В тот вечер Билл Сидней Портер сказал: «Мятеж – это мысль. Мысль о том, что казнили ни в чем не виноватого человека, мальчика Кида, отныне не даст мне покоя. У меня перед глазами его лицо, а на плече я по-прежнему чувствую его руку… Когда он говорил со мною, он все время дотрагивался до меня, словно понимая, что общение с живым – это и есть жизнь… Он не был виновен, Эл. Нам с вами нет прощения за то, что мы дали погибнуть мальчику. Кара настигнет нас, где бы мы ни были. Мы так же виновны, как судья, отправивший его на стул, как Дерби, включивший рубильник, как священник, смиренно читавший святое писание, как надсмотрщики, привязывавшие его худые детские ноги к электродам… Нет, мы даже более виновные, чем они… Им дано лишь выполнять приказ, а нам здесь, за решеткой, даровано высшее право мыслить… Пусть поначалу мысль бессильна, все равно она родит мятеж, и вихрь его будет ужасен».

Дорогой Па, рапорт о том, как у Кида полопались глаза, я составил вполне грамотно, без эмоций.

Я понимаю, что тебе, как судье, неприятно читать это письмо. Но ведь ты не только судья и мой отец. Ты еще гражданин, поэтому я посчитал своим долгом отправить тебе эту информацию.

Более я не стану тревожить тебя ничем и никогда.

Эл Дженнингс".

30

"Моя маленькая, нежная и любимая Маргарет!

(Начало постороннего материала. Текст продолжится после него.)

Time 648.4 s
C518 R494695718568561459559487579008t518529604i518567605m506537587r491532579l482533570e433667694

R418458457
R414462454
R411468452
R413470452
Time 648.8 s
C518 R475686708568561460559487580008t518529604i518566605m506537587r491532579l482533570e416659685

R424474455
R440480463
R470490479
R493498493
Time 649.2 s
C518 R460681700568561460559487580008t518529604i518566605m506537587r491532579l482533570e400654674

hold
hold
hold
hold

Вот уже и кончилась моя работа в Париже. Я хотел было, бросив все дела, купить билет на пароход и отправиться в Штаты, чтобы успеть на Рождество, как мои компаньоны по фирме, весьма пристойные люди, попросили сесть на поезд и отправиться в Порт Бу, там пересесть на другой поезд и прибыть в Барселону, где хранится яхта, на которой Колумб открыл нас с тобою, то есть Америку.

Дело есть дело, родная Маргарет, мне пришлось подчиниться. Наша встреча состоится лишь в следующем году.

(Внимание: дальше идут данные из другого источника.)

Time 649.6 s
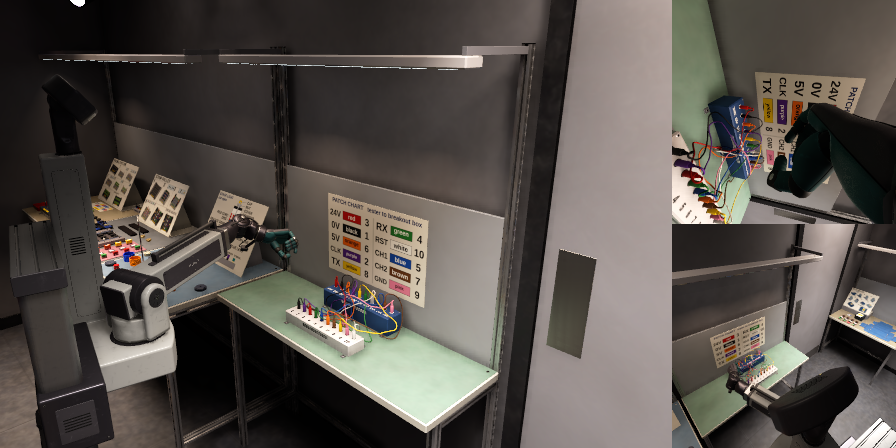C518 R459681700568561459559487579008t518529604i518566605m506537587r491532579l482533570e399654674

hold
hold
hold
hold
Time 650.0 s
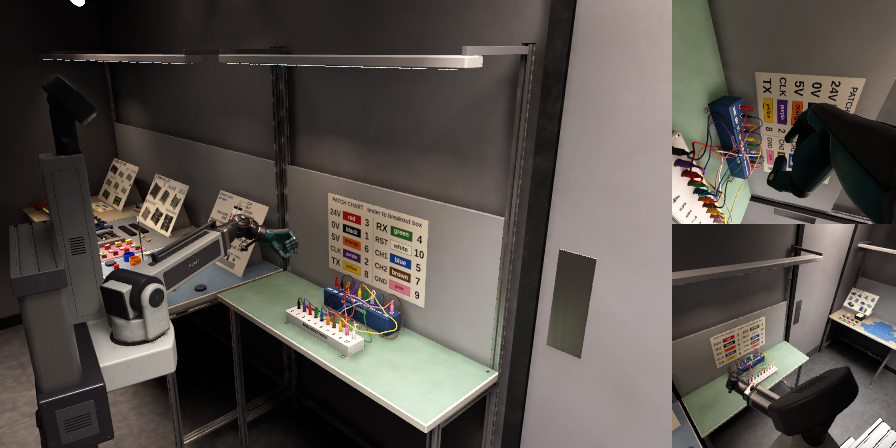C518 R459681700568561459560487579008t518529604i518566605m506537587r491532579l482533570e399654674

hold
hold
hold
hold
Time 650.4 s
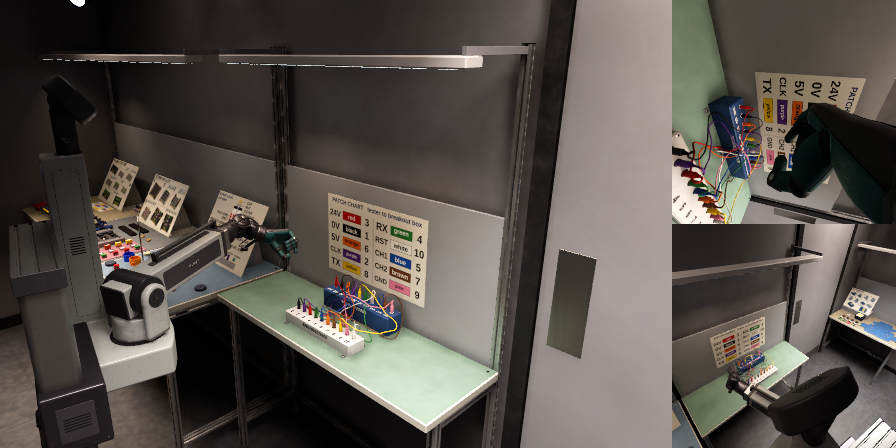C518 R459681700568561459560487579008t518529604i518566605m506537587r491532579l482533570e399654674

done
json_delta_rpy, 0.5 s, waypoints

Я понимаю, как тебе не хочется учить латынь, как тебе надоел немецкий, однако, моя нежность, учеба – это тоже дело, и чем лучше ты его сработаешь в детстве, тем легче тебе станет жить, когда кончится обязательное и начнется то, к чему лежит твое сердечко.

Мне отчего-то кажется, что ты станешь великой путешественницей. Нет, правда! Я помню, с каким жадным интересом ты слушала рассказы о моих походах в дальние страны, как горели твои глазенки, какие ты задавала мне вопросы, как они были умны и взрослы.

А еще мне кажется, ты будешь писать. Ты так любила сочинять жуткие истории, что меня аж мороз продирал по коже! Откуда в тебе, дочери банковского клерка, столько изобретательности?! Ума не приложу!

Когда я вернусь, непременно расскажу тебе историю про чудный бал, на котором я был недавно, нарисую наряды дам, а ты их раскрасишь так, как любила это делать раньше.

Крепко целую тебя, дочь Экс-Монтигомо Кошачьей Лапки!"